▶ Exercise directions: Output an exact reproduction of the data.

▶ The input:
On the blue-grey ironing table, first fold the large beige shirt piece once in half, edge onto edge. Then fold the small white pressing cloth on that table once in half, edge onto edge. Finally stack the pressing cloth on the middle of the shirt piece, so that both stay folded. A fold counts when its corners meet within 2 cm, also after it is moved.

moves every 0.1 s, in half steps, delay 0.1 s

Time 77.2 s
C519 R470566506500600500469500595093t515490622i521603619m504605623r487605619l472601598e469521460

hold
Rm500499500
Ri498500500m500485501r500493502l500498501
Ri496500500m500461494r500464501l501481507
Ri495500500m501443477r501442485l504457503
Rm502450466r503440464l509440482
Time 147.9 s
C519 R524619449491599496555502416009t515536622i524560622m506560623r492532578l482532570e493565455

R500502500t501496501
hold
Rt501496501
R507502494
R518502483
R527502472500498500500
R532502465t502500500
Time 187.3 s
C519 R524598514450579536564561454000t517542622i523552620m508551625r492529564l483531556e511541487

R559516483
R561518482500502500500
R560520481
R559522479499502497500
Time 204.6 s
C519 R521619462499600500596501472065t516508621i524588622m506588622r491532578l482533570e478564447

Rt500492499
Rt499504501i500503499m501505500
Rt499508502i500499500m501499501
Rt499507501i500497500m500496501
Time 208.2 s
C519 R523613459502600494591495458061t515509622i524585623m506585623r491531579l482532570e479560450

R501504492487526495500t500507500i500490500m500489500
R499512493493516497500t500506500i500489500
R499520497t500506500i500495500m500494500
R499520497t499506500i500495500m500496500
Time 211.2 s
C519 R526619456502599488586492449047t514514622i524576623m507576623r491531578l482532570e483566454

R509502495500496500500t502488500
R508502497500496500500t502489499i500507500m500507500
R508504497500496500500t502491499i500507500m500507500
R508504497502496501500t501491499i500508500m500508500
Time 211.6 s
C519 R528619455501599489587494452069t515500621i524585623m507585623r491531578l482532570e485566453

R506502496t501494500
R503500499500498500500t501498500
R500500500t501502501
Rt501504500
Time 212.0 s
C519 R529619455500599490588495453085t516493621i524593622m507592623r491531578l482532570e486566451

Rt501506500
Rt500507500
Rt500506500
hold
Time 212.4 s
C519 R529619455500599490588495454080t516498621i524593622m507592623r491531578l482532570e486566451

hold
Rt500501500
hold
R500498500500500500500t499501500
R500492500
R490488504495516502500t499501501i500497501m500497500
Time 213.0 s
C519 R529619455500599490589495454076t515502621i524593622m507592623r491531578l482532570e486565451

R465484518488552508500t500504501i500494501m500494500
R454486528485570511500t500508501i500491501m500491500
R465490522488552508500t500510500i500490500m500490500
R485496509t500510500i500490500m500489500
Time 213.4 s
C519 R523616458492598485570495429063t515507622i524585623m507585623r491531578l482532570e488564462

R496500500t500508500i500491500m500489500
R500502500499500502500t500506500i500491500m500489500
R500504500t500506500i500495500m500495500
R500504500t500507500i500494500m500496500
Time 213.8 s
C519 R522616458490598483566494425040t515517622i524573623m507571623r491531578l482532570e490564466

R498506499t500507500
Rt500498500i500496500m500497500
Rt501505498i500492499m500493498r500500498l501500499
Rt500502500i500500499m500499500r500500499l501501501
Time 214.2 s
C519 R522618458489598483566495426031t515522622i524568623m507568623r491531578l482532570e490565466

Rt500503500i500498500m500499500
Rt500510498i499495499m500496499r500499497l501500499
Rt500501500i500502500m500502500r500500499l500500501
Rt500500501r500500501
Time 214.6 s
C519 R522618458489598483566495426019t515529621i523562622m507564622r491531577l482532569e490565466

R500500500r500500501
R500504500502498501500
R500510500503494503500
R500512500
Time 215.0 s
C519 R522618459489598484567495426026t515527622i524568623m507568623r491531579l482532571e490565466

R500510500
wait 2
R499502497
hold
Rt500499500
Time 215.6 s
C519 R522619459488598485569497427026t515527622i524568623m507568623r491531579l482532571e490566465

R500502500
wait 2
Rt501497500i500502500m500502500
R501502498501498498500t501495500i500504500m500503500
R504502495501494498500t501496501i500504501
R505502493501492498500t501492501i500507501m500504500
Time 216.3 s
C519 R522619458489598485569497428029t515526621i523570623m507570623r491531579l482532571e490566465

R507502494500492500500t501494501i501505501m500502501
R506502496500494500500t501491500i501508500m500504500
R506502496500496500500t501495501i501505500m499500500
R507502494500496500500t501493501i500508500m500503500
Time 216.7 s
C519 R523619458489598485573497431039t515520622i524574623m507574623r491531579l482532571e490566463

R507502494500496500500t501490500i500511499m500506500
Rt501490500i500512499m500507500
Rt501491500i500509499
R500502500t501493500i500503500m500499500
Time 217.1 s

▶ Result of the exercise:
On the blue-grey ironing table, first fold the large beige shirt piece once in half, edge onto edge. Then fold the small white pressing cloth on that table once in half, edge onto edge. Finally stack the pressing cloth on the middle of the shirt piece, so that both stay folded. A fold counts when its corners meet within 2 cm, also after it is moved.

moves every 0.1 s, in half steps, delay 0.1 s

Time 77.2 s
C519 R470566506500600500469500595093t515490622i521603619m504605623r487605619l472601598e469521460

hold
Rm500499500
Ri498500500m500485501r500493502l500498501
Ri496500500m500461494r500464501l501481507
Ri495500500m501443477r501442485l504457503
Rm502450466r503440464l509440482
Time 147.9 s
C519 R524619449491599496555502416009t515536622i524560622m506560623r492532578l482532570e493565455

R500502500t501496501
hold
Rt501496501
R507502494
R518502483
R527502472500498500500
R532502465t502500500
Time 187.3 s
C519 R524598514450579536564561454000t517542622i523552620m508551625r492529564l483531556e511541487

R559516483
R561518482500502500500
R560520481
R559522479499502497500
Time 204.6 s
C519 R521619462499600500596501472065t516508621i524588622m506588622r491532578l482533570e478564447

Rt500492499
Rt499504501i500503499m501505500
Rt499508502i500499500m501499501
Rt499507501i500497500m500496501
Time 208.2 s
C519 R523613459502600494591495458061t515509622i524585623m506585623r491531579l482532570e479560450

R501504492487526495500t500507500i500490500m500489500
R499512493493516497500t500506500i500489500
R499520497t500506500i500495500m500494500
R499520497t499506500i500495500m500496500
Time 211.2 s
C519 R526619456502599488586492449047t514514622i524576623m507576623r491531578l482532570e483566454

R509502495500496500500t502488500
R508502497500496500500t502489499i500507500m500507500
R508504497500496500500t502491499i500507500m500507500
R508504497502496501500t501491499i500508500m500508500
Time 211.6 s
C519 R528619455501599489587494452069t515500621i524585623m507585623r491531578l482532570e485566453

R506502496t501494500
R503500499500498500500t501498500
R500500500t501502501
Rt501504500
Time 212.0 s
C519 R529619455500599490588495453085t516493621i524593622m507592623r491531578l482532570e486566451

Rt501506500
Rt500507500
Rt500506500
hold
Time 212.4 s
C519 R529619455500599490588495454080t516498621i524593622m507592623r491531578l482532570e486566451

hold
Rt500501500
hold
R500498500500500500500t499501500
R500492500
R490488504495516502500t499501501i500497501m500497500
Time 213.0 s
C519 R529619455500599490589495454076t515502621i524593622m507592623r491531578l482532570e486565451

R465484518488552508500t500504501i500494501m500494500
R454486528485570511500t500508501i500491501m500491500
R465490522488552508500t500510500i500490500m500490500
R485496509t500510500i500490500m500489500
Time 213.4 s
C519 R523616458492598485570495429063t515507622i524585623m507585623r491531578l482532570e488564462

R496500500t500508500i500491500m500489500
R500502500499500502500t500506500i500491500m500489500
R500504500t500506500i500495500m500495500
R500504500t500507500i500494500m500496500
Time 213.8 s
C519 R522616458490598483566494425040t515517622i524573623m507571623r491531578l482532570e490564466

R498506499t500507500
Rt500498500i500496500m500497500
Rt501505498i500492499m500493498r500500498l501500499
Rt500502500i500500499m500499500r500500499l501501501
Time 214.2 s
C519 R522618458489598483566495426031t515522622i524568623m507568623r491531578l482532570e490565466

Rt500503500i500498500m500499500
Rt500510498i499495499m500496499r500499497l501500499
Rt500501500i500502500m500502500r500500499l500500501
Rt500500501r500500501
Time 214.6 s
C519 R522618458489598483566495426019t515529621i523562622m507564622r491531577l482532569e490565466

R500500500r500500501
R500504500502498501500
R500510500503494503500
R500512500
Time 215.0 s
C519 R522618459489598484567495426026t515527622i524568623m507568623r491531579l482532571e490565466

R500510500
wait 2
R499502497
hold
Rt500499500
Time 215.6 s
C519 R522619459488598485569497427026t515527622i524568623m507568623r491531579l482532571e490566465

R500502500
wait 2
Rt501497500i500502500m500502500
R501502498501498498500t501495500i500504500m500503500
R504502495501494498500t501496501i500504501
R505502493501492498500t501492501i500507501m500504500
Time 216.3 s
C519 R522619458489598485569497428029t515526621i523570623m507570623r491531579l482532571e490566465

R507502494500492500500t501494501i501505501m500502501
R506502496500494500500t501491500i501508500m500504500
R506502496500496500500t501495501i501505500m499500500
R507502494500496500500t501493501i500508500m500503500
Time 216.7 s
C519 R523619458489598485573497431039t515520622i524574623m507574623r491531579l482532571e490566463

R507502494500496500500t501490500i500511499m500506500
Rt501490500i500512499m500507500
Rt501491500i500509499
R500502500t501493500i500503500m500499500
Time 217.1 s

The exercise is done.